I had never had an extended conversation with the old man. I have always considered him a little creepy, to be honest, because he keeps a collection of life-sized plaster geese standing in the bottom of his garden and occasionally I see him taking them plates of cookies and, on winter nights, a thermos of what I have always assumed is coffee, although it may very well be soup. Sometimes when I have been working too late I sneak over the garden wall and hide his plaster birds under a bush, or arrange them in humorously obscene positions. It gets him no end of riled up. He jumps up and down and yells: “Who has been tampering with my birds?” It’s not much, but it amuses me.
Other than that, there had not been much contact between us. Sometimes we would nod to each other over the garden wall, and he would say, “Did you hear those cats fighting in the street last night?”
And I would say, “No.”
And he would narrow his eyes and say: “Oh, well, perhaps it was just that music you play till all hours.” Then he would stalk inside and close the door. In fact, now that I come to think about it, I have never really liked that old man. But while I was writing this book, a curious thing happened. One afternoon I saw the old man out in the garden, thumbing through a tatty paperback and reading aloud to his geese. I saw the title of the tatty paperback and my blood ran cold. It was Tuesdays with Morrie.
I took to staying inside after that, but I couldn’t hide forever. The old man next door – let’s call him Bill, because that’s his name – took to lurking near the garde
n fence, waiting for me to emerge. One day he caught me as I was carrying out a cardboard box of empty bottles.
“Ahoy, young man,” he said, “how would you like to come over for tea?”
“Tea?” I said.
“Oh, all right,” he frowned, squinting at the empty bottles. “Bourbon then. Shall we say Tuesday? I think we’re Tuesday people, don’t you?”
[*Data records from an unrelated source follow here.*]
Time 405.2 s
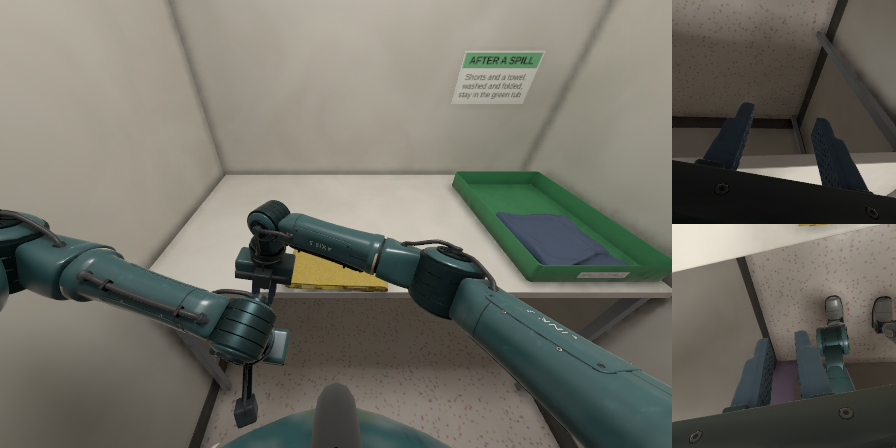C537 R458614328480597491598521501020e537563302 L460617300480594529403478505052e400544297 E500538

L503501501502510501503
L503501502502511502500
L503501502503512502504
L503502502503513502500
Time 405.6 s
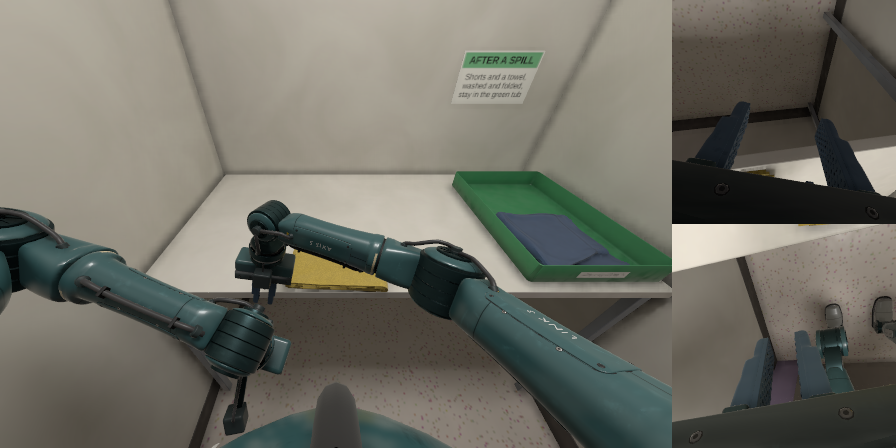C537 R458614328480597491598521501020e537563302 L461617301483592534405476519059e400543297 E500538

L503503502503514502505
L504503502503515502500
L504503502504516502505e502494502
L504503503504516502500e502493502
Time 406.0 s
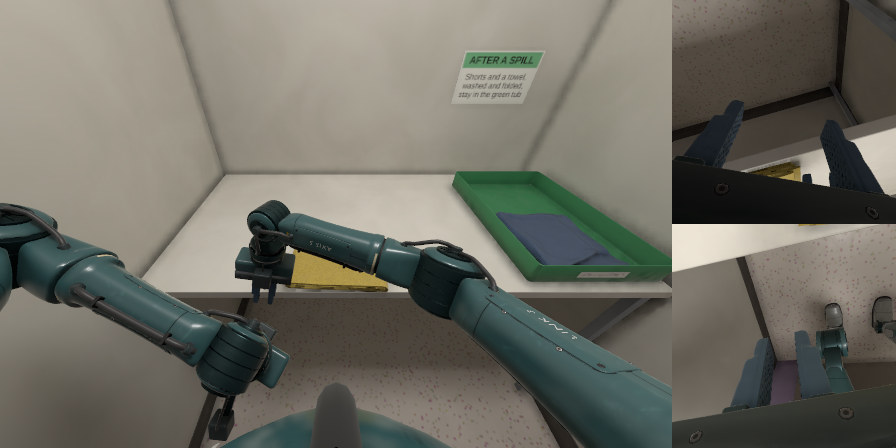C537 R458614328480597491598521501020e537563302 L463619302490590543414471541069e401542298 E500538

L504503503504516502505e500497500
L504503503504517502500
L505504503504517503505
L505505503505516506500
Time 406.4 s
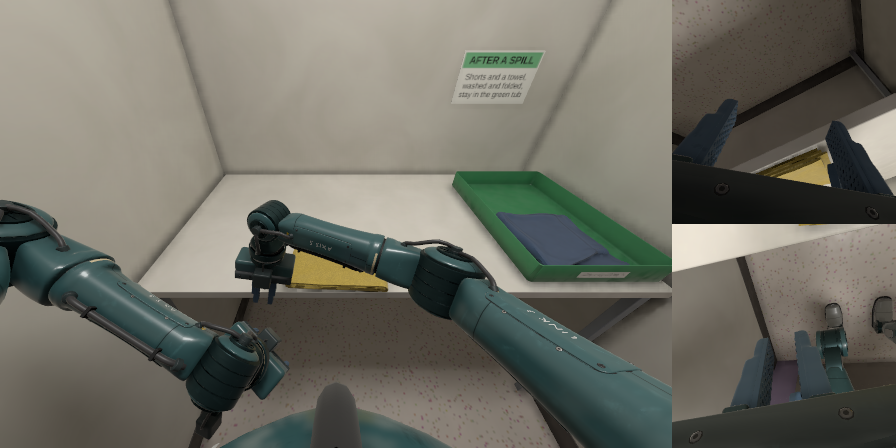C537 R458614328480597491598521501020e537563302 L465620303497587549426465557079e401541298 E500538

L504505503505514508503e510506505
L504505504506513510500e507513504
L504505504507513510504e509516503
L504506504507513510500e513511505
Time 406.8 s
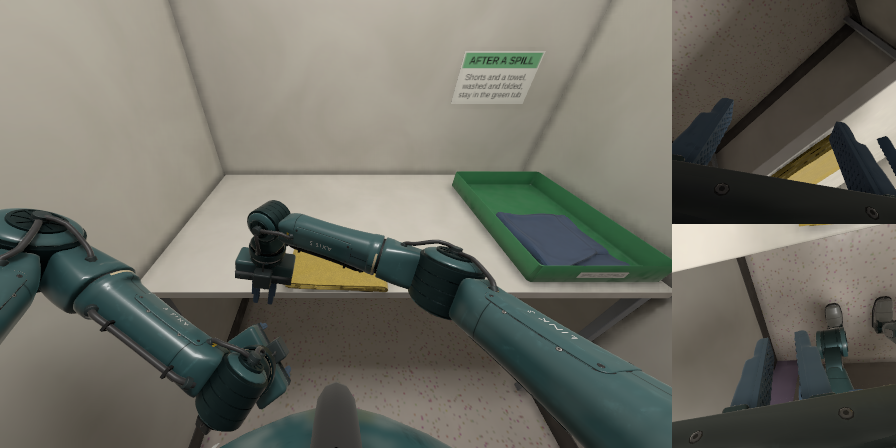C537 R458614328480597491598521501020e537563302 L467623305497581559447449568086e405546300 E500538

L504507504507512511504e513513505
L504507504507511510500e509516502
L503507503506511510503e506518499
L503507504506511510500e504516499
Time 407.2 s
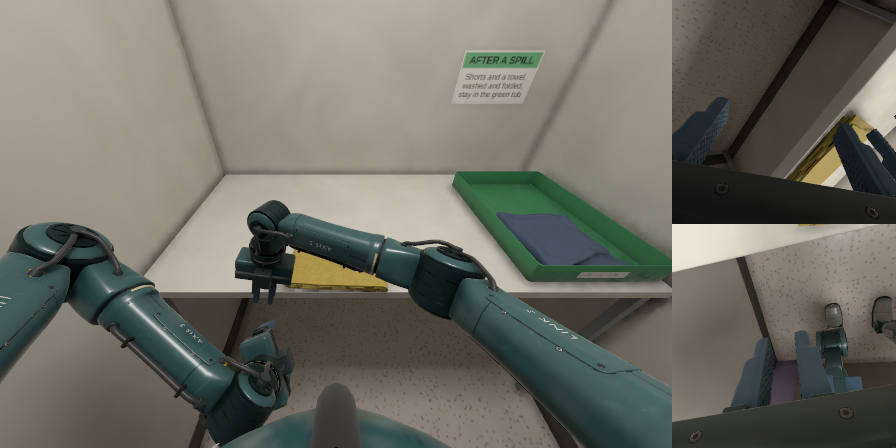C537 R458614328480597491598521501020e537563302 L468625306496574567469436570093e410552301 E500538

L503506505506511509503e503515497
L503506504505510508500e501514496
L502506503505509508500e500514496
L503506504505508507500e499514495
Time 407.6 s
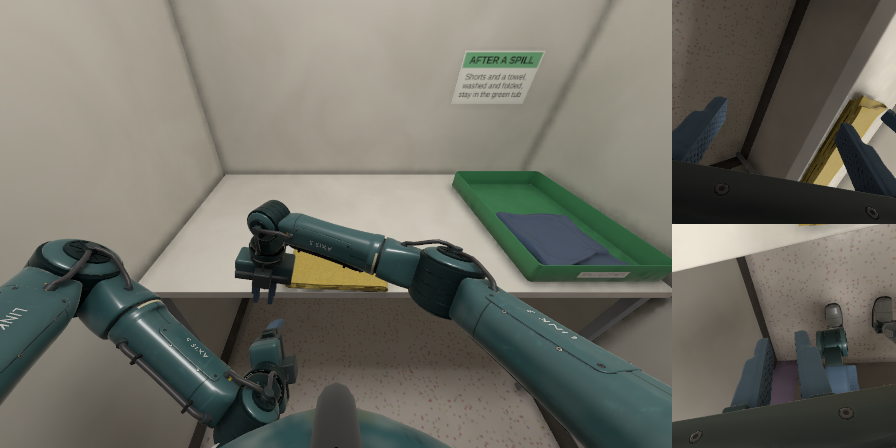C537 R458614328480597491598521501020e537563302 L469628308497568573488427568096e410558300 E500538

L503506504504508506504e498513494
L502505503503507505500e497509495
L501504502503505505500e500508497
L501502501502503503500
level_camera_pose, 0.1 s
I wasn’t planning to visit Bill, but then Tuesday rolled round and I was moping around in my garden, wondering how in the world to write this conclusion. Conclusions, I have always felt, demand solutions, or at least resolutions. But I had no solutions or resolutions, not because I am too lazy too think them up – or at least, not only because I am too lazy to think them up – but because solutions and resolutions are what got the world into this mess in the first place. When you put your ear to your inner ostrich egg, that faint and reedy voice you hear echoing back to you, like the waves lapping at the sides of a whiskey tumbler, is saying: “There are no answers! There are no answers!”
(When I put my ear to my whiskey tumbler, the waves tend to be saying: “Drink me! Drink me!” but I guess that is much the same thing.)
All that moping and thinking about whiskey tumblers began to work on my mind a little, and, before I knew it, I found myself standing on Bill’s doorstep. He came to the door wearing baggy clothes and carrying a walking stick that he sometimes forgot to lean on.
“Come in,” he said. “Did you bring a tape recorder? No? Never mind, you can take notes.”
Bill’s plan was clear. Bill was intending to pass his wisdom on to the world. He settled back in his chair and steepled his fingers and looked at the ceiling as though deep in thought. Then he would say things like: “You know what I have always thought? I have always thought that we should learn to forgive ourselves before we can learn to forgive others.” And: “It is my opinion that we should accept the past as past, without denying it or discarding it.” And: “Accept what you are able to do and what you are not able to do.”